The merit of the program itself isn't really the issue here. The State isn't pulling funding because the idea of buying everyone in the freshman class one book is wasteful. They've been doing it for years with no complaints until they picked a book that a few people didn't like.

It is a mandatory class for some majors I believe, but not one you have to take that semester and it would have been a different book each semester if I understand it right.
 
Well, make an argument as to why the Constitution prohibits the government from cutting the funding of the class. I can't see how you are going to do that.

Because they are cutting funding with the very public intent of discouraging an institution for teaching a particular issue that has civil rights implications.

This may violate the university's right to academic freedom, which is typically considered to exist at an institutional level.

"Attempts at external control of expression on college campuses have resurfaced in the past decade, as interest groups use educational institutions as forums to promote their ideological viewpoints and agendas. Challenges brought by community members and students against the content of first-year student orientation reading assignments and student plays performed as course assignments have generally failed."

Academic Freedom
 
Well, make an argument as to why the Constitution prohibits the government from cutting the funding of the class. I can't see how you are going to do that.

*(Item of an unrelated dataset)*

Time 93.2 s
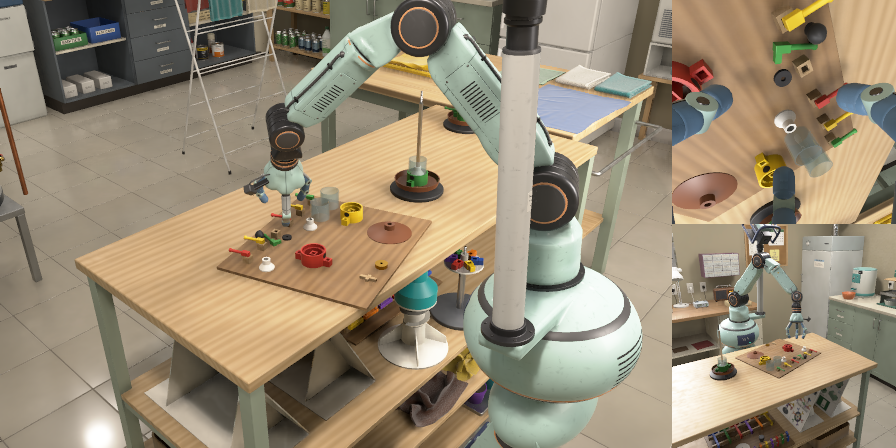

I'll put the same question to you. Can you find a precedent where it IS constitutional to target an institution for teaching about the defining civil rights issue of the time?
 
you clearly have no concept of what censorship is. Spend a few years in Saudi Arabia or Iran, that will clear it right up.

Really? The 'we're not as bad as those guys' argument?
The state needs to cut all funding to all universities or butt out of their business. Legislators aren't elected to make decisions about college curricula. They're not qualified and not mandated.
 
When my kids go to college, my husband & I will be paying. We will decide what's appropriate. I have no interest in other adults providing my children with graphic content and pictures. They can provide that to their kids all day long.

College should be partly about seeing a broader world than the one your helicopter parents depicted for you. If you want a sheltered education for your kids, send them to a religious school. The rest of world want to deal with, you know, reality?
 
College should be partly about seeing a broader world than the one your helicopter parents depicted for you. If you want a sheltered education for your kids, send them to a religious school. The rest of world want to deal with, you know, reality?

If she is paying for the education then she gets to decide what she will agree to pay for. That is something liberals like you can't stand sadly.
 
If she is paying for the education then she gets to decide what she will agree to pay for. That is something liberals like you can't stand sadly.

Sure and she can go to another college or a religious college like the guy said. That's an individual right, not the right of the State.
 
If she is paying for the education then she gets to decide what she will agree to pay for. That is something liberals like you can't stand sadly.

I am not denying that she gets to decide that. I am just saying that it is incredibly small minded. That is something that conservatives like you can't even comprehend, sadly.
 
I am not denying that she gets to decide that. I am just saying that it is incredibly small minded. That is something that conservatives like you can't even comprehend, sadly.

How is it small minded to say I will only pay for classes teaching subjects that I agree should be taught? One of the main problems with the government being involved in education is that it ignores what parents want their kids to learn in favor of what the government wants kids to learn.